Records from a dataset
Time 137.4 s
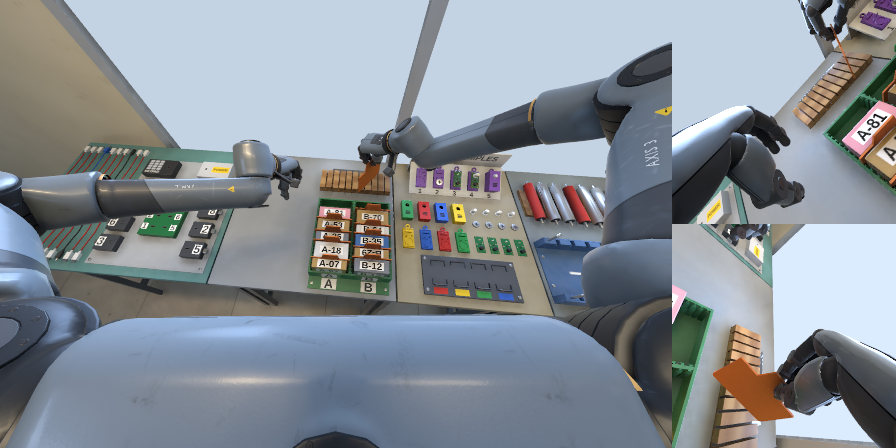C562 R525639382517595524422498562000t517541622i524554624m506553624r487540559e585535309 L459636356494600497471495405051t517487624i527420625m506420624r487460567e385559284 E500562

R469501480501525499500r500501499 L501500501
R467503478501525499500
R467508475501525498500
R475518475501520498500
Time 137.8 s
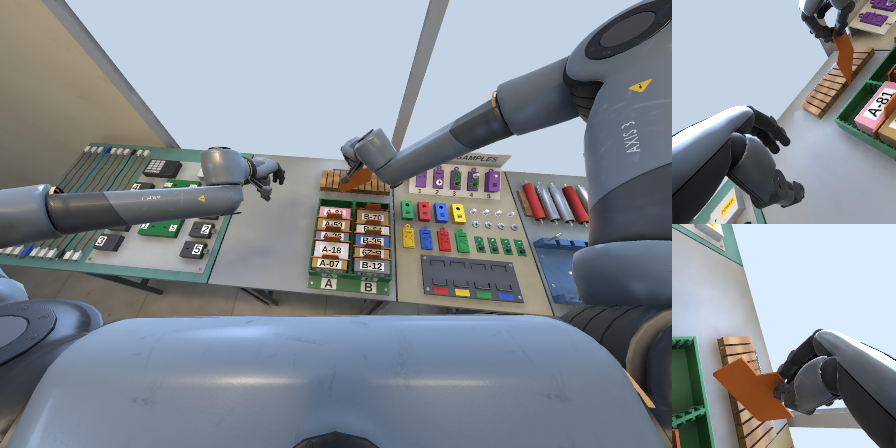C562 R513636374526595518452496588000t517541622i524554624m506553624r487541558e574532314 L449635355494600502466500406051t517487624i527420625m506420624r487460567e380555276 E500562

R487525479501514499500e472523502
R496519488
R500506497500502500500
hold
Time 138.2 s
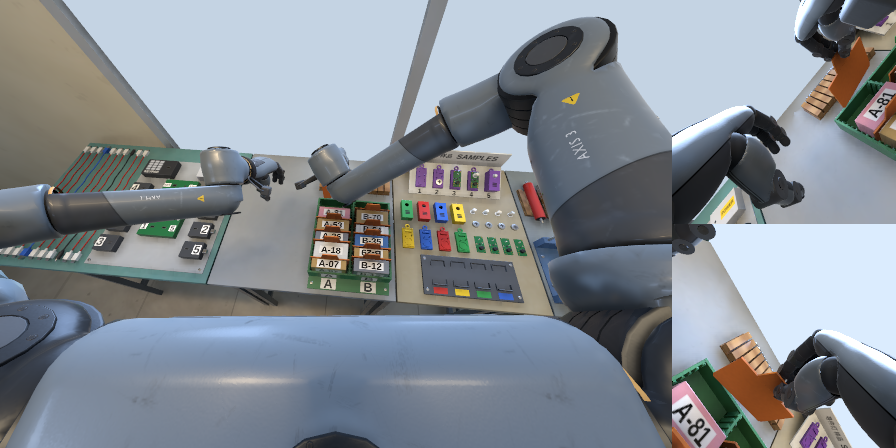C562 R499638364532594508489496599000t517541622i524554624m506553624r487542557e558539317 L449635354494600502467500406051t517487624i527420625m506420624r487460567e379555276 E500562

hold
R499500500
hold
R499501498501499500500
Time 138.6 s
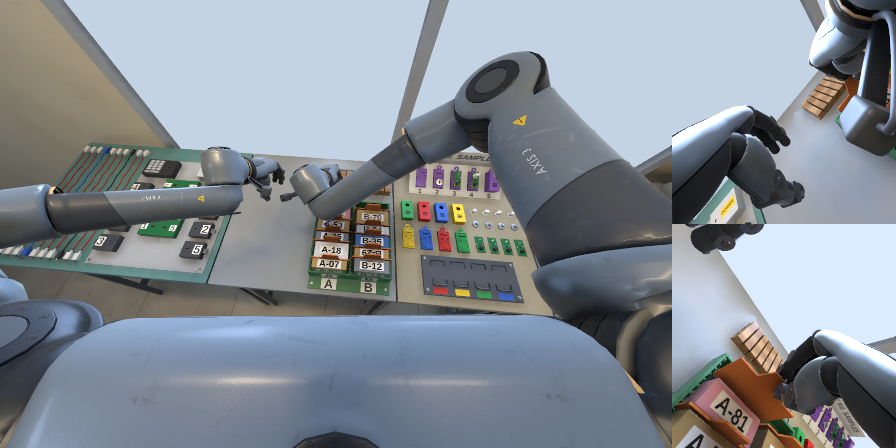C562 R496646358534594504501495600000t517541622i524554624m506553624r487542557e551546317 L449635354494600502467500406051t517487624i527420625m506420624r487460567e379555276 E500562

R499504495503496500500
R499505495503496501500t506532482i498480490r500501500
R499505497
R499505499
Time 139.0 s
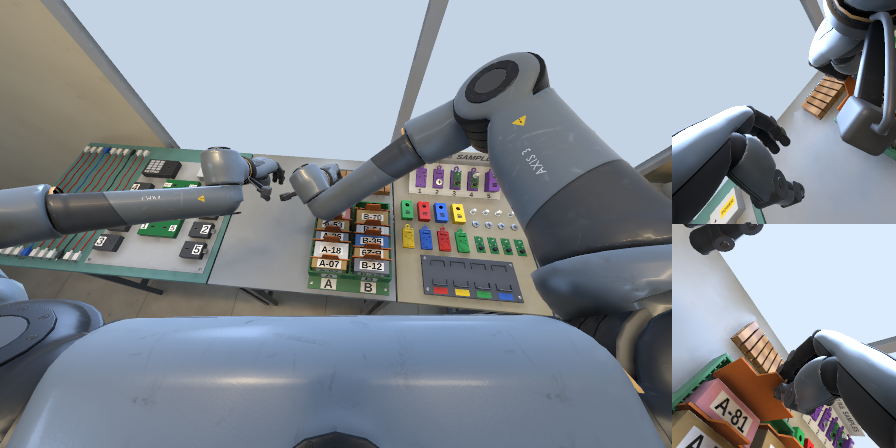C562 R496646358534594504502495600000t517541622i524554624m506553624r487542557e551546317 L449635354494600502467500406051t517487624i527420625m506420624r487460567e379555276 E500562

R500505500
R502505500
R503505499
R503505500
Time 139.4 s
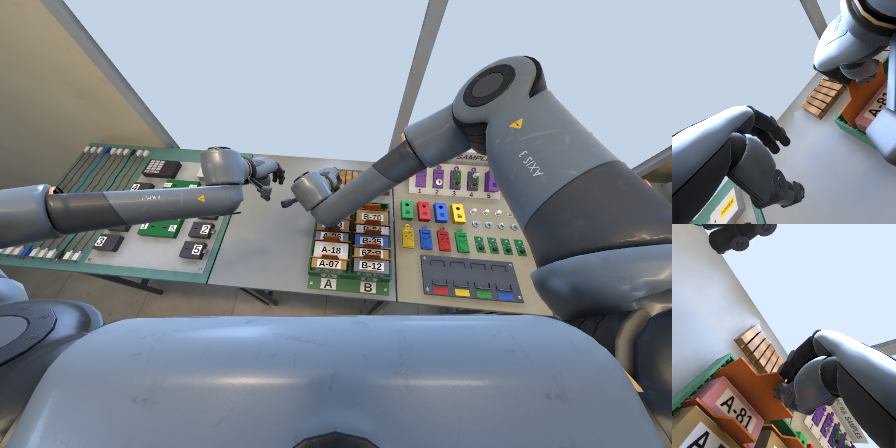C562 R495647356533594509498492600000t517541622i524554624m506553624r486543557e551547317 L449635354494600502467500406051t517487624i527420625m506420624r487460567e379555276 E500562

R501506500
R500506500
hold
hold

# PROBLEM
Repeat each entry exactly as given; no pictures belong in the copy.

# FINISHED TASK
Time 137.4 s
C562 R525639382517595524422498562000t517541622i524554624m506553624r487540559e585535309 L459636356494600497471495405051t517487624i527420625m506420624r487460567e385559284 E500562

R469501480501525499500r500501499 L501500501
R467503478501525499500
R467508475501525498500
R475518475501520498500
Time 137.8 s
C562 R513636374526595518452496588000t517541622i524554624m506553624r487541558e574532314 L449635355494600502466500406051t517487624i527420625m506420624r487460567e380555276 E500562

R487525479501514499500e472523502
R496519488
R500506497500502500500
hold
Time 138.2 s
C562 R499638364532594508489496599000t517541622i524554624m506553624r487542557e558539317 L449635354494600502467500406051t517487624i527420625m506420624r487460567e379555276 E500562

hold
R499500500
hold
R499501498501499500500
Time 138.6 s
C562 R496646358534594504501495600000t517541622i524554624m506553624r487542557e551546317 L449635354494600502467500406051t517487624i527420625m506420624r487460567e379555276 E500562

R499504495503496500500
R499505495503496501500t506532482i498480490r500501500
R499505497
R499505499
Time 139.0 s
C562 R496646358534594504502495600000t517541622i524554624m506553624r487542557e551546317 L449635354494600502467500406051t517487624i527420625m506420624r487460567e379555276 E500562

R500505500
R502505500
R503505499
R503505500
Time 139.4 s
C562 R495647356533594509498492600000t517541622i524554624m506553624r486543557e551547317 L449635354494600502467500406051t517487624i527420625m506420624r487460567e379555276 E500562

R501506500
R500506500
hold
hold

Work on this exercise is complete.